顿时高台上,各有一个身穿黑衣,用红腰带束了腰,扎着袖扣和领口的精干白叟,将拳头大的鼓槌缓缓在两尊大法鼓的鼓面上悄悄敲动,短促却又有节拍的鼓声缓缓在运河两岸响起……
那看着清楚的红船,在一个刹时,画舫楼船仿佛腾跃了一下,在河面上瞬移数十丈,来到浮桥近前。
大河两岸,他们仿照着船下拉纤、背货、牵绳、操帆、攀桅、降锚、挥旗,整齐跳舞。
最后机遇偶合,得女鬼相救,才从红楼中走出……
高台上,高台下,数万漕帮后辈齐声呼应号子!
刘羽士一发覆面,状若癫狂,法剑突然朝着铜盆中的纸船劈下。
铜盆覆水法!
平话先生的嘴里还编造了各种穷脚夫误入鬼船,俏才子存亡相救的故事。
钞关浮桥三天死了数百人,莫说是城中两大漕帮早已经将这鬼船的秘闻摸了清楚。
“第二层号称天上人间……”
“第三层乃是红楼天国……”
高台上卫漕舵主也转头对刘羽士道:“道长,慢一点!这鬼船固然被我漕帮大祭和鼓阵弹压,但船上毕竟是白莲教的圣女,毫不是那么好清算的。”
“先前师兄被你们所害,是因为失了防备,现在我各式筹办,岂会被你红灯小术难堪?”
伴跟着运河大祭,这条贯穿南北的大运河上被逼迫的海员,脚夫,力工终究号令出了整齐的号子——“喂呦!”
“呦嘿!”
刘羽士一口血喷出,洒落法剑,却见红光骤起分外妖异,法剑瞬时候划破了纸糊的红船,内里一艘铁船,鲜明浮于铜盆之上。
滚滚的鼓声如同大潮,弹压整条运河,数万漕帮弟子,头顶都仿佛燃烧着一把火,煮沸了整条运河。
“楼中二十八位才子女鬼,内里八间大房,十二间斗室,号称秦淮迷梦地,失魂和顺乡!”
说罢,喝令两个道童端来那庞大的铜盆,一艘扎好的红纸船漂泊其上,船上乃至挂着八十一盏小红灯笼,内里都用微雕了的小蜡烛扑灭。
“你是白莲教的人!”
他大笑道:“红灯照,白莲至!八面鼓声镇龙王,四方豪杰灭妖国。圣母垂怜真人降,日月重开立新天!有请明尊降法,圣母垂故,当空照镜,白莲耀世,降福圣女林黑儿!”

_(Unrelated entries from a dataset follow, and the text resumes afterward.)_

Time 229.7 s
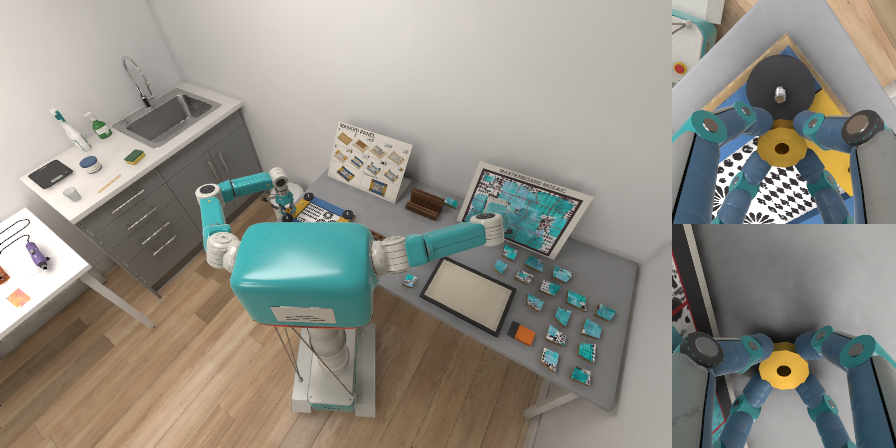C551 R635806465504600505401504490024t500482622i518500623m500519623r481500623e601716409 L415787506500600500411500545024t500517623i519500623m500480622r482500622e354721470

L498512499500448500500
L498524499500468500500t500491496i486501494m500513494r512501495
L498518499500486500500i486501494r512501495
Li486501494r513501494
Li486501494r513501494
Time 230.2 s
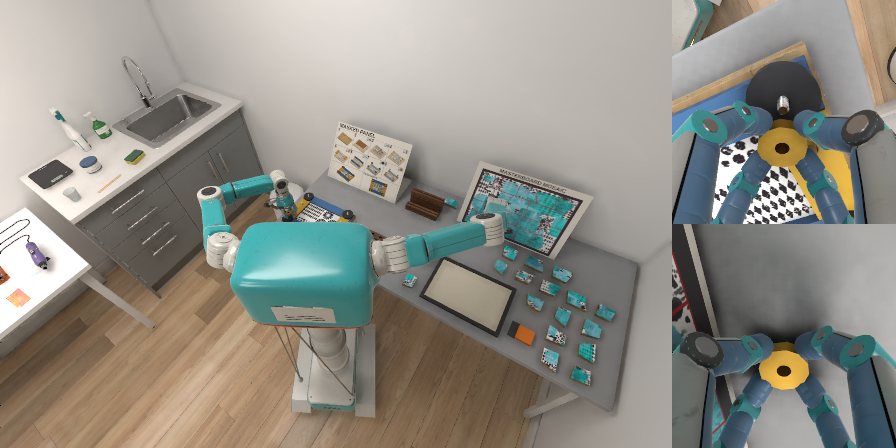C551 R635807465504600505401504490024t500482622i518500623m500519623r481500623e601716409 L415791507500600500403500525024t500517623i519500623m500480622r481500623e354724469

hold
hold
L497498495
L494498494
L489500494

沉闷仿佛大河吼怒的鼓声震彻四方,然后望海楼上,天后宫里,狮子林中,河北大街一排十九家武馆,沿河大大小小的商店修建里,都传出应和的鼓声。
刘羽士披低头发蓦地昂首,发丝覆在面上,一分诡秘,四分狰狞,另有五分的狂笑。
“这铜盆定覆船秘法已经被我师兄完成大半,仅凭此法,我就能让白莲教吃不了兜着走!”
他凝睇着沸腾的运河两岸,看着数万漕帮弟子的运河镇龙大祭,面色凝重道:“好一个漕帮!”
跟着河道两岸一南一北,两支龙旗同时挥下。
但那鼓倒是用骨头支撑起来的鼓面,鼓身泛着象牙黄,蒙着的鼓面是丰富的龙皮,鼓沿上精密的支钉满是一枚枚龙鳞。
先前出身提示过卫漕舵主的羽士微微颌首,点头道:“梁舵主无需多言!白莲教的人引阴兵鬼船过河,害了我师兄曹散金,我无极观与白莲教势不盖天!”
钦差大臣带着仪仗队,两边捧着王命旗牌从望海楼上转了下来,这从京师奥妙赶来的雍王爷竟然在直沽各行各会也不晓得的环境下,来到了大沽口。
“这便是漕帮啊!”雍王爷感喟道:“运河南北数百万漕工,唱着同一个号子,拉着大船行驶于南北……便是陛下也动不得,朝廷也害怕其能!”
青衣行,张三指看着被鼓声和运河大祭完整弹压住了的鬼船,微微抬手,便有地痞抬着半截祖师的神龛上前。